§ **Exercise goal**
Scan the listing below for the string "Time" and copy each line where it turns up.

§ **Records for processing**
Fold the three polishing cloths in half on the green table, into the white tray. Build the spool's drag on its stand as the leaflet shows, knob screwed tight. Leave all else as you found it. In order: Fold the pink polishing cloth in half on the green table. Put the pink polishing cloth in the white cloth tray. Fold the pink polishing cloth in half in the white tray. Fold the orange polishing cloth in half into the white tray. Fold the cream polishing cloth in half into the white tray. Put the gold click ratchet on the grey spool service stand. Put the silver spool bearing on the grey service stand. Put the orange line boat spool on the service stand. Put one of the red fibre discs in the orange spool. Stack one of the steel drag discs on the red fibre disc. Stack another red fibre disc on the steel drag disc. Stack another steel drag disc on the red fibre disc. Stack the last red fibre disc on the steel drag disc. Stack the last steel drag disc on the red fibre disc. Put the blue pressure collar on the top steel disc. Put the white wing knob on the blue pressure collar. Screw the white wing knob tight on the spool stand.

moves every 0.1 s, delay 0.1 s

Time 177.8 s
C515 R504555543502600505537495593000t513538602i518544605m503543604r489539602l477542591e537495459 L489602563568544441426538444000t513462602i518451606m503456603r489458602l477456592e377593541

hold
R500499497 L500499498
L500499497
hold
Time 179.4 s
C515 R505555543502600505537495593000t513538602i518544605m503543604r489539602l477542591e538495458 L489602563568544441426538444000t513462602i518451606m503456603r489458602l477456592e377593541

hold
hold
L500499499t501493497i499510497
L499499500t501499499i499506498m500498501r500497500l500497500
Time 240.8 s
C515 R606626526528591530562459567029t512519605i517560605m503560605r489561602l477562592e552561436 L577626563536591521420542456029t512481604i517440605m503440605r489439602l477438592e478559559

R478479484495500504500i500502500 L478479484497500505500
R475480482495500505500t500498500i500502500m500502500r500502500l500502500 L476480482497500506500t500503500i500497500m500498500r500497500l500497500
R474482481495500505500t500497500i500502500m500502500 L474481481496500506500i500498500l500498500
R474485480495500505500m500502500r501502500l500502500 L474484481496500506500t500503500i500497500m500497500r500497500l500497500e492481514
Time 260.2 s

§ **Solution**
Time 177.8 s
Time 179.4 s
Time 240.8 s
Time 260.2 s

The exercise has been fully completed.